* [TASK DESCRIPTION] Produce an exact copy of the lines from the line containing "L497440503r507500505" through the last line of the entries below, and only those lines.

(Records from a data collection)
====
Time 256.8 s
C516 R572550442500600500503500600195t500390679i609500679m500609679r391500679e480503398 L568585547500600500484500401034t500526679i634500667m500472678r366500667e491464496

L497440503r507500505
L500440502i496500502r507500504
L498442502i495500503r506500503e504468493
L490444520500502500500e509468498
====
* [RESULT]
L497440503r507500505
L500440502i496500502r507500504
L498442502i495500503r506500503e504468493
L490444520500502500500e509468498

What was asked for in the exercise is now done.